Introduction: In this article, Jane Hampton Cook writes about an example of press freedom in early America, involving George Washington and James Rivington. Jane is a presidential historian and author of ten books, including her new book Resilience on Parade: Short Stories of Suffragists & Women’s Battle for the Vote. She is the author of Stories of Faith and Courage from the Revolutionary War. She was the first female White House webmaster (2001-03). Her works can be found at Janecook.com.
Because GenealogyBank’s Historical Newspaper Archives date back centuries, we can discover the origin stories of a bedrock American principle: freedom of the press. One such story involves America’s first president and a newspaper publisher loyal to the British Crown.
James Rivington printed Rivington’s New-York Gazetteer. When a mob threatened him in 1775, he published an impassioned plea for freedom of the press:
“Last Thursday was hung up by some of the lower class of inhabitants, at New Brunswick [New Jersey], an effigy representing the person of Mr. Rivington, the printer at New York, merely for acting consistent with his profession as a free printer.”
Rivington described the perpetrators as “the very dregs of the city,” who were “flushed with the inebriating draughts, not of the juice of the Vine, but of New England Rum.”
He also printed a drawing depicting his face and body hanging in a tree. Defending his beliefs, he asserted “that his press has been open to publications from ALL PARTIES; and he defies his enemies to produce an instance to the contrary.”
He was correct. Rivington had published articles from both Patriots and Loyalists. In England he had grown up hearing “LIBERTY OF THE PRESS represented as the great security of freedom,” and had heard similar sentiments in the American colonies.
Rivington then unleashed his venomous opinion that the mob sought to:
“…establish a most cruel tyranny, and the printer thinks that some very recent transactions will convince the good people of this city of the difference between being governed by a few factious individuals, and the GOOD OLD LAWS AND CONSTITUTION, under which we have so long been a happy people.”
But his plea wasn’t enough. After the mob burned his press, he fled to England in 1776. Rivington returned in 1777 with newfound confidence as King George III’s official publisher of the Royal Gazette in New York, which was controlled by the British military.
He then became a partisan publisher of negative stories about George Washington. On 25 August 1781, Rivington published false news that the French had withdrawn all of their support of America, which led Washington and the French Commander to flee from their “menacing” position in New York. Articles like this led many Patriot newspaper editors to despise Rivington.
In reality Washington and his French allies headed to Virginia, where they beat the British at the Battle of Yorktown, the American Revolution’s final battle.
Something really curious, however, took place. After the peace treaty in 1783, the British military evacuated New York. Did Rivington go with them? No. Not only did he stay, but Rivington also received special protection from Washington.
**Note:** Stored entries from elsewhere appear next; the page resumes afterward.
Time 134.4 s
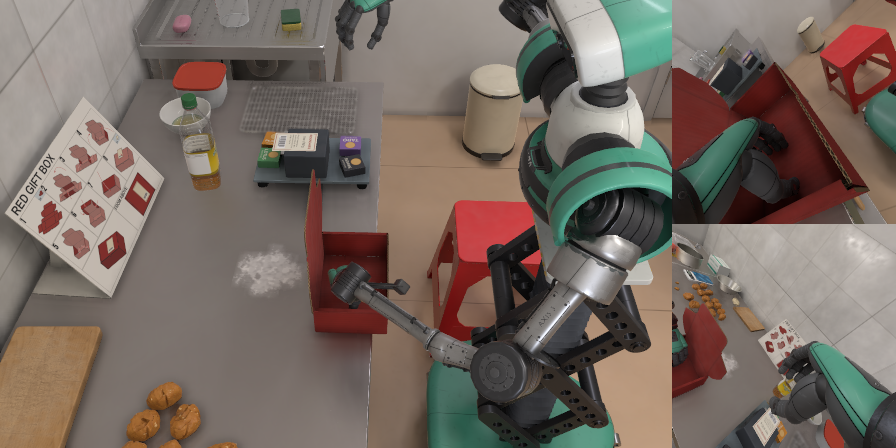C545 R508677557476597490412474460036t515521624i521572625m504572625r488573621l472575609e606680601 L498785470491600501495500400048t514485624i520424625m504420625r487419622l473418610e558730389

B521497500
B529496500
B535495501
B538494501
Spooner’s Vermont Journal and other newspapers published articles about this curious situation:
“It is reported as an undoubted fact, that Mr. James Rivington, Printer at New York, was, as soon as our troops entered the city, protected in person and property, by a guard, and that he will be allowed to reside in the country, for reasons best known to the great men at [the] helm.”
Many Patriot newspaper editors were furious because Rivington’s “Royal Gazette has been notorious only for falsehood and the most abominable lies.”
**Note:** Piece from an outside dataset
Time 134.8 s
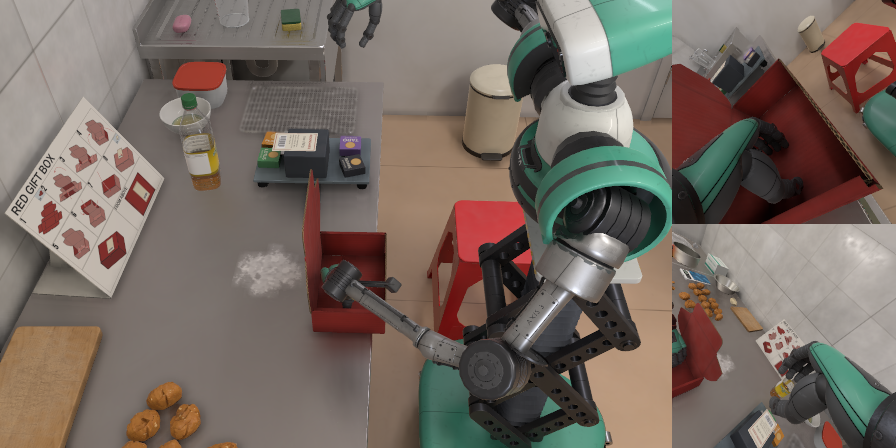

Why did Washington protect Rivington? Evidence later revealed that Rivington gave the Royal Navy’s signal book to one of Washington’s spies in August 1781. In other words, Rivington secretly aided Washington while printing false things about him in his newspaper.
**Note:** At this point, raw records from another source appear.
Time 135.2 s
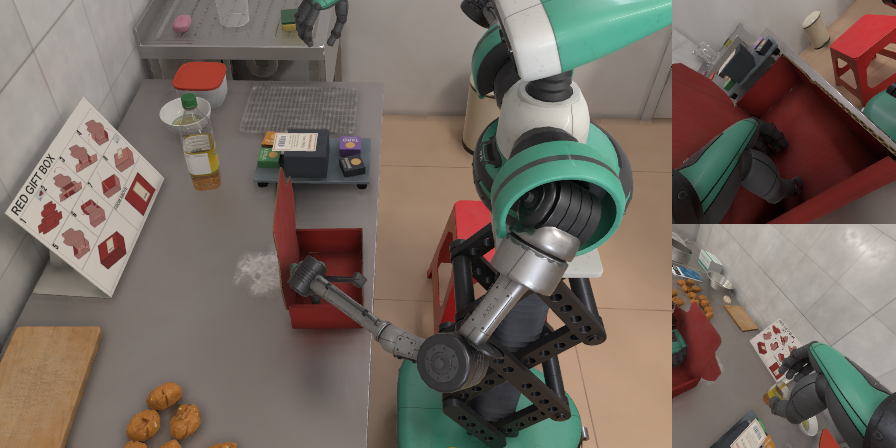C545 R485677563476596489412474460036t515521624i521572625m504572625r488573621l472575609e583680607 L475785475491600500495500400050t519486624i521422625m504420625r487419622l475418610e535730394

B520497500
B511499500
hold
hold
Perhaps Washington’s protection was also a statement that he also valued freedom of the press and could move past negative stories. He wanted Rivington to be able to make a living in the United States as a publisher.
How did Rivington respond? He changed the name of his newspaper. Gone was the Royal Gazette. Replacing it was Rivington’s New-York Gazette and Universal Advertiser. Rivington’s story shows the origin of freedom of the press in both practice and principle.